The demand for higher-quality products and new features delivered at breakneck speeds has the average engineer struggling just to stay afloat. With demands rising but resources not always following suit, engineering teams are embracing automation as a key testing option.
According to a report by advisory firm KPMG, test automation increased by 85 percent from 2015 to 2017 across all industries. Automation is one way to address this accelerated development schedule, but it can also introduce other problems. To ensure that doesn’t happen, there are four common pitfalls that engineering teams need to look out for.
Problem No. 1: Right Job, Wrong Tools
It’s tough to build a shed with a spatula and a sewing needle. Likewise, you can’t build a successful test automation suite if the tools used don’t fit your company’s testing strategy.
The solution: Pick the right framework for your suite.
The first question you need to ask yourself is: Should you build or buy your test automation framework? The answer likely depends on how mature your testing structure is. Smaller teams new to the technology typically are best-served starting with an off-the-shelf enterprise solution. This approach makes it easier to get up and running quickly, while having the support to handle software bugs along the way.
Larger, more mature testing teams may have more to gain from an open source automation framework. This cost-effective approach provides flexibility and customization, but often requires advanced technical expertise and the luxury of time to build such a solution.
Problem No. 2: Living Fast, Dying Young
Many automation projects never make it off the ground because teams move too fast and automate too much, too soon. Inserting automation into the delivery pipeline prematurely will cause workflow and build issues more often than not.
The solution: Build test automation into your pipeline incrementally.
It may be tempting to run full speed as soon as you are set up, but the truth is you need to take your time for developers to build confidence in the testing process. Once that confidence is established and you’re receiving valuable feedback, you will have the full team’s support as you continue to scale your automation strategy.
Problem No. 3: Automation Without Documentation
Automation can make testing easy. Sometimes too easy, to the point where engineers will simply kick back a failed test without looking into the reason it failed in the first place. Oftentimes, these failures are the result of an outdated testing script or an issue with the test environment, and not with the code at all.
The solution: Triage automation test results just like manual bugs.
Instituting an intermediary triage stage will save your engineering team time in the long run. There’s no need to treat your processes for automation results any different than you would bugs found manually. Having access to materials such as activity logs and screenshots will only help to strengthen and speed the triage process.
Problem No. 4: Setting and Forgetting
Automation makes testing quicker and easier. That’s why you invested in it in the first place, right? Unfortunately, there is more to such solutions than just plugging them in and letting them run.
The solution: Take maintenance into account when building your framework.

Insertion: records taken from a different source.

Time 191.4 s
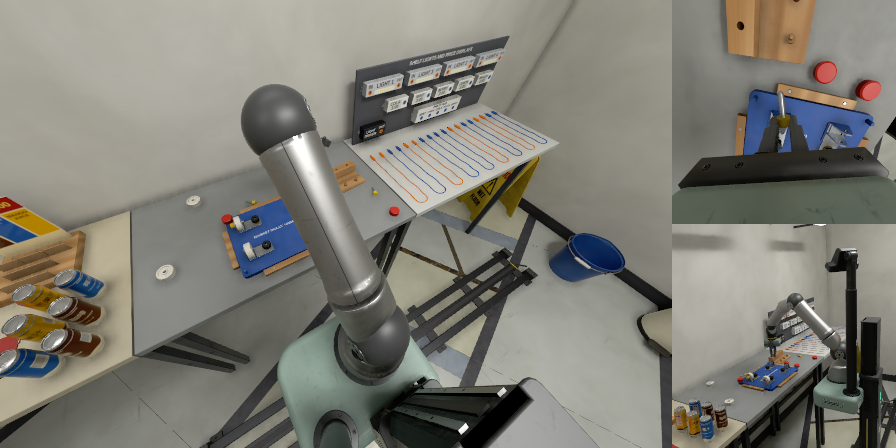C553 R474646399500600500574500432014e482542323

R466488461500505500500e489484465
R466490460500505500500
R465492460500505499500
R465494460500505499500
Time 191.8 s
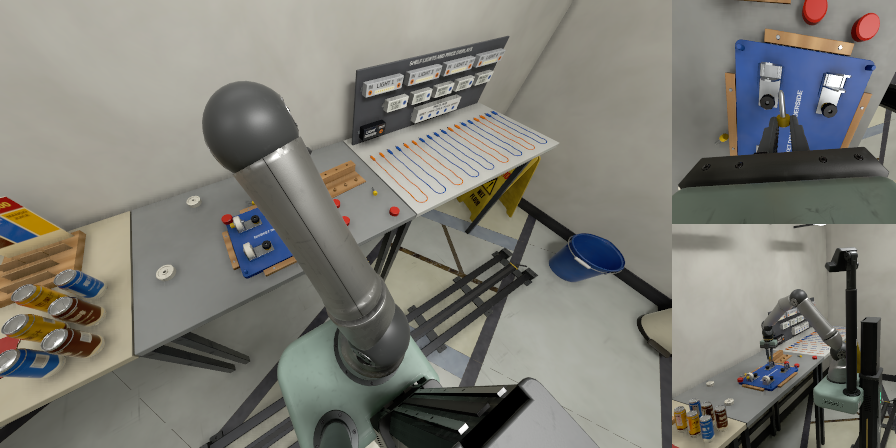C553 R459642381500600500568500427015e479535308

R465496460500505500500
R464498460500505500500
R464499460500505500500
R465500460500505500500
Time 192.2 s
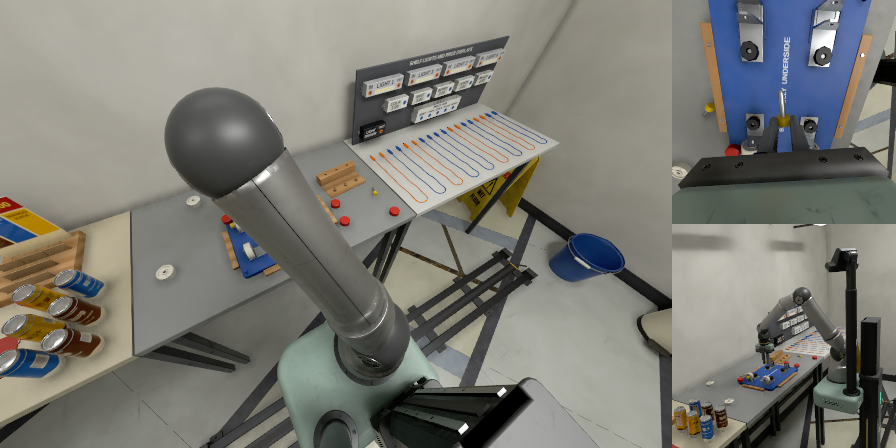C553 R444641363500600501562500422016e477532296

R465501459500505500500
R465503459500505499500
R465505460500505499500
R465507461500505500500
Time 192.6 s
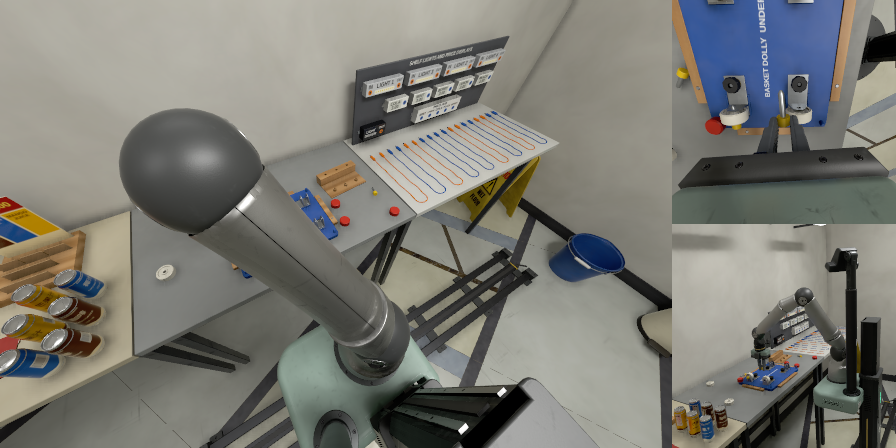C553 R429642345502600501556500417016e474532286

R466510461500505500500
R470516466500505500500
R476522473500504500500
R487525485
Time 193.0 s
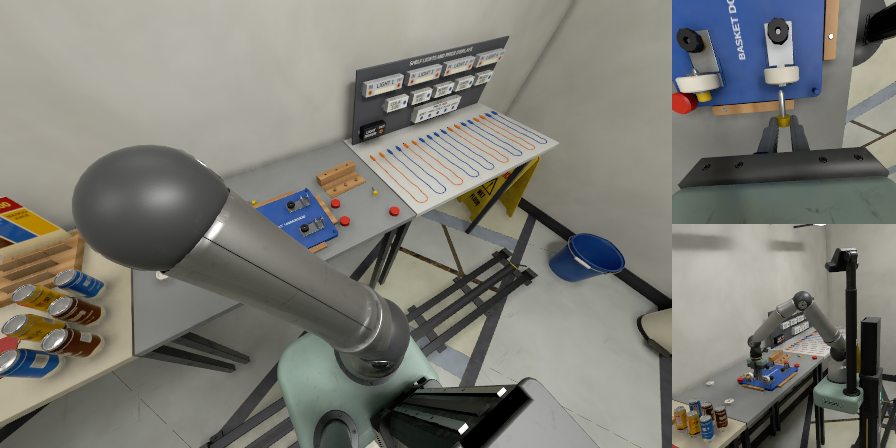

Many teams are surprised by the maintenance required to keep test automation suites running smoothly and effectively. They shouldn’t be. Solutions need to be updated continually to address user interface changes, new operating systems and browsers, and automation library changes. The maintenance of third-party dependencies also needs to be considered before automation is used for production test runs.

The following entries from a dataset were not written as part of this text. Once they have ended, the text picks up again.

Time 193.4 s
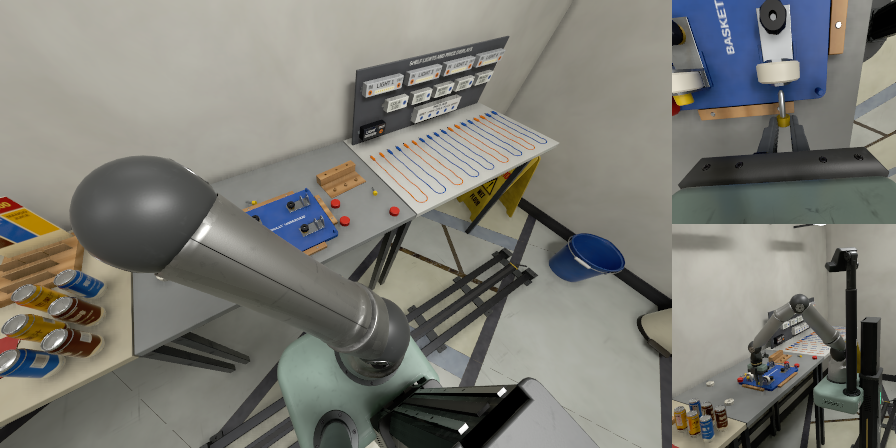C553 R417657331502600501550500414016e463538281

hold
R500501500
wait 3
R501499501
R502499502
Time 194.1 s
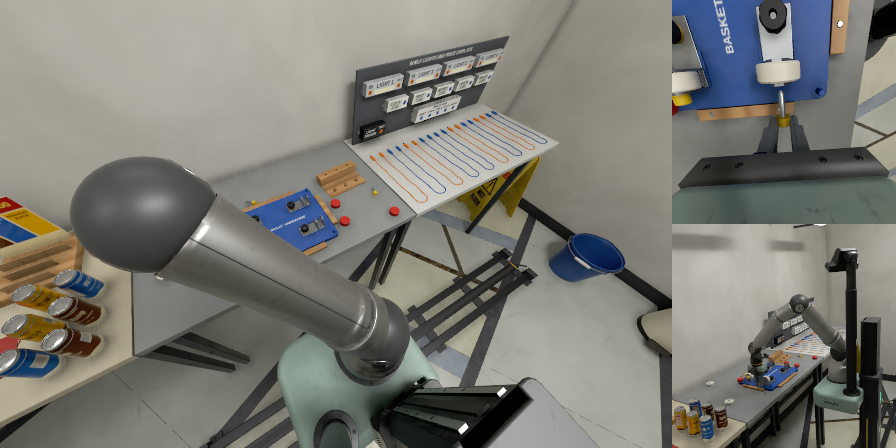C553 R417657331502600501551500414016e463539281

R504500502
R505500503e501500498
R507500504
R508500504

Maintaining your automation suite is a continuous process. Make sure you have enough testing resources—either in-house, outsourced, crowdtesting or a combination of all three—to ensure your efforts don’t go to waste.
Measure Twice, Implement Once
Make no mistake, automation is more than a quick fix. If you are going to spend the time and money necessary to build a successful strategy, you should make sure to set yourself up with a solid foundation. A framework that is thrown together within days but falls apart in hours will only serve to make automation seem like an unpalatable solution within your testing department. Having the right partners in place and the right solution from the start will help automation become a reality in your company, and can bring the promises of speed and flexibility to life.